Enlightened liberalism: a reckoning

I’ve torn myself away from Twitter, horrified by the disintegration of the United States, the end point of its years of institutional racism and grotesque inequality, fuelled by Trump. George Packer’s brilliant article in The Atlantic a few weeks ago captured it: “We are Living in a Failed State.”

How did this come about? Well, The Light that Failed: A Reckoning by Ivan Krastev and Stephen Holmes seems like a pretty good diagnosis of how modern democratic liberalism has come to an end since 1989. The book starts with Eastern Europe, and moves on to Russia, China and finally the US. It uses the device of imitation: the post-Communist countries of eastern and central Europe wanted to be like the West in its idealised, peak-End of History image. They wanted to modernise, ‘normalise’, and become just like the countries of the EU. Yet the 1989 revolutions imitating liberalism have ended up in illiberal counter-revolutions, for there was a chasm between the ideal and the reality. “If we examine the gap between Western expectations and Eastern realities after Communism, we can discover an important source of the mental stress created in Central and Eastern Europe by a revolution aimed at importing ot imitating a foreign version of normailty.” I take this to allude to the importation of western economic and political institutions without consideration of local history and realities. Much has been written about the naive and ultimately counterproductive economic ‘shock therapies’ of the early 1990s.

Moving on to Russia, the authors argue that Putin’s imitation of the west has taken an aggressive, sarcastic turn – “ironic mimicry and reverse engineering of American hypocrisy.” His aim in interfering in elections and setting bots and trolls to run amok on social media is to dishearten and confuse, sow discord. “The West has started to resemble Putin’s Russia more than we are ready to acknowledge,” they write.

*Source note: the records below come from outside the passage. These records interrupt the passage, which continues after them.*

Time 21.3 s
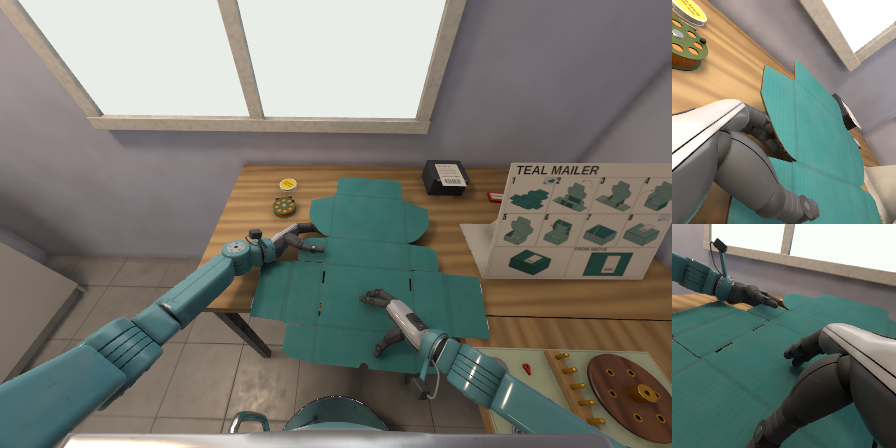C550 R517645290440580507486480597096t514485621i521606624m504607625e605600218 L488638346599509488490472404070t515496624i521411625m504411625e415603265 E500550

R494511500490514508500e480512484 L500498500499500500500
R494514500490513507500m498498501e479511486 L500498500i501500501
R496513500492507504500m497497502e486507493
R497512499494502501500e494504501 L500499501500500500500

As for Trump, they argue that the irreversible damage he has caused to American democracy has involved deploying a populist gambit, corroding trust “not by lying but by telling truths selectively, especially half truths with which liberals are inclined to agree – globalization has only served the financial elite, US troops should not be entangled in Syria or Afghanistan, ‘the system’ is unfair. “The Trump movement fits into a global culture of grievance and victimhood,” the same culture exploited by Orban in Hungary, or indeed the authoritarian populists of western Europe such as Le Pen or Farage.

This an essential and sobering read. This is far from my expertise, but it seems to me to capture something essential about the political psychology about the past 30 years. The book ends by presenting today’s situation as a fork in the road: tragedy or hope. Is there hope for a chastened liberalism? It’s certainly worth working for it, and in a different frame of mind one can certainly see this book as a polemic that ignores countervailing forces. But today’s images and headlines, in the context of a global health emergency and economic catastrophe, make it hard to feel optimistic.